The Archive For Teachers Games The Book Shop About Us Stand With Us
Hidden England

There's a Mysterious Rock on a London Street

Unknown

"There's a rock on Cannon Street. No one knows what it is. But it might be the most important stone in England."

The Full Story

On Cannon Street in the City of London, behind a grille in the wall of a building, sits a lump of limestone. It's called the London Stone.

No one knows what it is.

Some say it's Roman, perhaps the milliarium, the central milestone from which all Roman roads in Britain were measured. That is an unproven theory among several. Some say it's older, a sacred stone from pre-Roman times. Some say it was the stone from which King Arthur drew Excalibur. Its original purpose is simply unknown.

What we know is that the name is first recorded around 1100, and the Stone has been treated with strange reverence ever since.
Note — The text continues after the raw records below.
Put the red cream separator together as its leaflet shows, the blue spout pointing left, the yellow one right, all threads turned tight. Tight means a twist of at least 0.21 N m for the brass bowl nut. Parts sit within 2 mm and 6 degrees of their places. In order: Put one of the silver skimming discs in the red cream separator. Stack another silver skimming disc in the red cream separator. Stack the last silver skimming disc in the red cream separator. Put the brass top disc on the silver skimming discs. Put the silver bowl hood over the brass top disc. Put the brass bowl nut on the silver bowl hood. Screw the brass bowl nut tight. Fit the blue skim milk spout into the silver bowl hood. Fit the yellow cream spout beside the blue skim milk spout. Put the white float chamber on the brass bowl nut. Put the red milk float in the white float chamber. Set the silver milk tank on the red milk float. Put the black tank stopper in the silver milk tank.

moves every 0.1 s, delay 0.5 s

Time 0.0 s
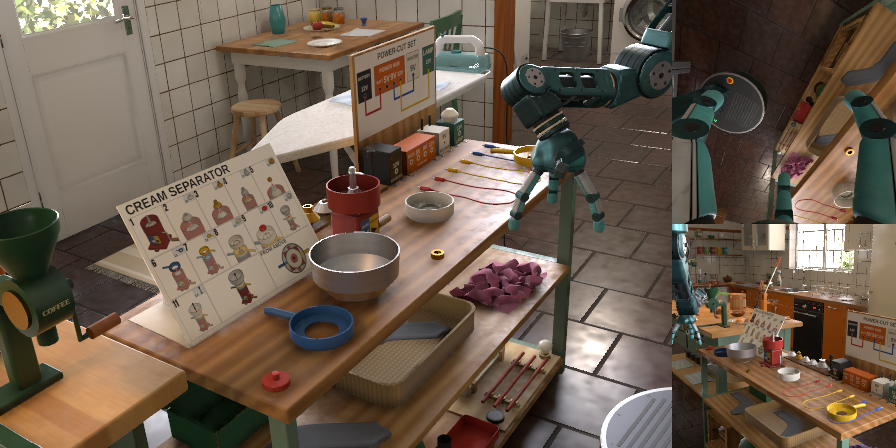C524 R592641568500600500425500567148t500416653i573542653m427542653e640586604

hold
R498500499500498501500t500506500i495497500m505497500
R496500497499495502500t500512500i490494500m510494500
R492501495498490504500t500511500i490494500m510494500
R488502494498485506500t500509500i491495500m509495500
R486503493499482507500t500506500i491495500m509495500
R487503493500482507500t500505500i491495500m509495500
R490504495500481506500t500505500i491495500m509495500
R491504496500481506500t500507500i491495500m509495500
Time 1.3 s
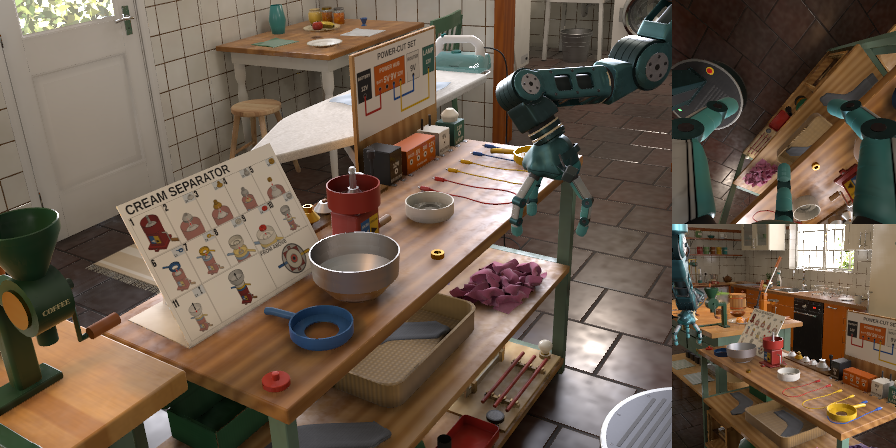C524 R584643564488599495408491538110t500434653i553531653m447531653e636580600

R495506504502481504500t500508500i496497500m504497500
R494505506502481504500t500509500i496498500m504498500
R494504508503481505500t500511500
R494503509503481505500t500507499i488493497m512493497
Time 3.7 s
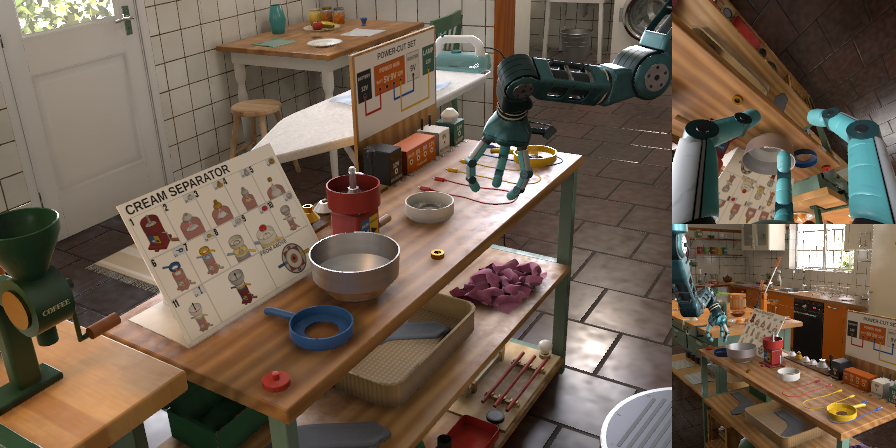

When Jack Cade led his rebellion in 1450, he struck the Stone with his sword and declared himself 'Lord of this city.' When buildings were demolished and rebuilt, the Stone was always preserved and re-mounted.

There's a saying that London will fall if the Stone of Brutus is ever removed or destroyed. It sounds ancient. It isn't: the proverb was invented around 1862 by an eccentric Welsh clergyman, and the city adopted it as if it had always been true. During the Blitz, when the building housing it was bombed, people secured the Stone and found it a new home.

Probably it's just a rock. Probably the legends are nonsense. But the fact that Londoners have protected this stone for the better part of a thousand years, through fires and wars and rebuilding, suggests they've always known something. Even if they can't say what.

Some things are sacred simply because we've always treated them as sacred.

Why This Matters

The London Stone represents the mysteries embedded in our cities. History isn't always documented. Sometimes it survives as tradition, legend, and unexplained reverence.

Key Facts

  • Correction: the video presents the 'so long as the Stone of Brutus is safe, London shall flourish' proverb as an ancient legend. Museum of London research (John Clark) shows it was invented around 1862 by a Welsh clergyman. The Roman milestone origin is an unproven theory, and the Stone's name is first recorded around 1100.

Primary Sources

London Stone Records
London Metropolitan Archives
Survey of London
John Stow (1598)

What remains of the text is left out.